二、柄杓を左手に持ち替え、右手を清める。
三、柄杓をまた右手に持ち替え、左手に受けた水で口をすすぎ、静かに吐き出す。
四、左手を清めたら、両手で柄杓を持ち、垂直にする。残った水が柄を伝って落ちるようにして、柄を清める。ここまでを1杯の水で行う。
6 「二礼二拍手一礼」「二礼四拍手一礼」など、神社によって拍手の数が違うのはどうしてですか?

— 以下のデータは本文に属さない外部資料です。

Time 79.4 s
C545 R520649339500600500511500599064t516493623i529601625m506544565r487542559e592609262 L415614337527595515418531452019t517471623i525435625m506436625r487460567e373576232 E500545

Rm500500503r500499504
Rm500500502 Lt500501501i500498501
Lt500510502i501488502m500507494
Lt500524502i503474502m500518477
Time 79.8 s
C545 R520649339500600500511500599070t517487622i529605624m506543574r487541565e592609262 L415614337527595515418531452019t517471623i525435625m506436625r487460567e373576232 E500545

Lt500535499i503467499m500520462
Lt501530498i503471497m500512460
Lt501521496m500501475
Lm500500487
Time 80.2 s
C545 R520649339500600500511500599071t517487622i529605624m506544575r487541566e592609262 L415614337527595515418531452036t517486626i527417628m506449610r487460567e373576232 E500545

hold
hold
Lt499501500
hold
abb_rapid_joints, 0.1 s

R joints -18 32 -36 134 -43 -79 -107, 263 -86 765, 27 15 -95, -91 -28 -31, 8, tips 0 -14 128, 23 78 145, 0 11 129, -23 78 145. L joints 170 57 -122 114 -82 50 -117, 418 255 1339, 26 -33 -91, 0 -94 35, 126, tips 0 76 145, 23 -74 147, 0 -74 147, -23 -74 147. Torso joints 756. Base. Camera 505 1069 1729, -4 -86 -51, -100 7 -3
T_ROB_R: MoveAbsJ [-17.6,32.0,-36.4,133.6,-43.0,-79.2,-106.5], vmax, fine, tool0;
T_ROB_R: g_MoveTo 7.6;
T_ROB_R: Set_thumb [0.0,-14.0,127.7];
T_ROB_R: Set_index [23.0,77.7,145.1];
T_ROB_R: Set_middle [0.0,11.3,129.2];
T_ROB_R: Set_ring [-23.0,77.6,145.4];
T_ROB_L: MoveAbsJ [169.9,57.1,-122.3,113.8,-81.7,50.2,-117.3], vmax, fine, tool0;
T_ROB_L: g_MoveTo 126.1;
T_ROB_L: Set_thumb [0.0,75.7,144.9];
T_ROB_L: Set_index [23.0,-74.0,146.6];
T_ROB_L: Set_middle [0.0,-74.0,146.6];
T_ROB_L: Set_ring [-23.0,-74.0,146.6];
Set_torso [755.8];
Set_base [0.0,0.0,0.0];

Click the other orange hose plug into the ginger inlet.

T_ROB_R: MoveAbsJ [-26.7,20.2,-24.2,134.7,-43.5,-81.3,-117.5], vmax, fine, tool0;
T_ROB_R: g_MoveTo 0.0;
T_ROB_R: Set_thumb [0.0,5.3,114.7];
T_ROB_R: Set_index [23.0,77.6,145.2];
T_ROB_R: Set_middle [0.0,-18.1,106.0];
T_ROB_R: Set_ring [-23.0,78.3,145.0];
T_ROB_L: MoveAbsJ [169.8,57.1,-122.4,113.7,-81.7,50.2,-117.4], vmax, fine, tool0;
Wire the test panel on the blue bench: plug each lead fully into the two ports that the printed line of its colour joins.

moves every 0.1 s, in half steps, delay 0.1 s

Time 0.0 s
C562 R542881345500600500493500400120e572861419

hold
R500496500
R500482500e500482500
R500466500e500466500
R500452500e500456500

出雲大社や彌彦(やひこ)神社(新潟県)では四拍手。伊勢神宮では、神職に限り、“八開手(やひらで)”といって8回、特殊な拍手を打ちます。それぞれの神社の拝礼作法ですが、今は一般的に2回に簡略化され、拍手が少なくなりました。二礼した後、一度左右の手のひらをぴったりと合わせてから、右をやや下にずらし拍手するのが望ましいとされています。拍手には、神様への称賛の意味があるともいわれます。心を込めて、拍手を打ってください。
7 おみくじを2回引くのはルール違反?
おみくじが神社で出されるようになったのは鎌倉時代。政治に利用されることが多かった分、その役割は重かったといえます。明治9年、熊本で神風連(じんぷうれん)の乱という反乱が起きました。蜂起すべきかどうか占って、3回目でようやく「すべき」と出た結果でしたが、あえなく鎮圧された。よい卦が出るまでと何回も引くよりも、そこにある神様の言葉を深く受け止めることが大事だと思います。
8 古いお守りやお神札はどうすればいいのですか?
お神札は1年間、家の神棚などにお祀りしたら、年末に神社に納め、新しい1年用に新たなお神札をいただくのが望ましいとされます。お守りも基本的には同様ですが、願いが叶うまで身につけていても差し支えありません。お守りは常に持ち歩きます。複数持っても大丈夫。神様はけんかしません。神様の力が宿ったものですから、興味本位で開けたりしないこと。
9 お神札は家のどこに置くのがいいのでしょうか?
やはり望ましいのは神棚です。今は壁掛けタイプや洋室に合うものもありますので、新年に向けて用意してはいかがでしょう。場所としては「家の中心で明るく清らかな所」「南向き、または東向きの高い所」が適しているといわれます。壁に直接貼り付けるのは避けたほうが無難です。神棚の水を替え、毎日手を合わせる。神様はそんな習慣によって、家族を見守ってくれています。
10 喪中にお参りしてはいけないのですか?
神社にお参りしてはいけないのは「忌中」です。故人との関係により3日間ほどから50日までと日数は異なりますが、故人を偲ぶことに専念する期間とされます。忌中が明けると喪中になります。喪中は約1年間続くものですが、悲しみを乗り越え元の生活へと戻る努力をする期間。神社にお参りしても基本的に問題ありません。喪中時は「鳥居をくぐるのは避けるべき」というのも俗信です。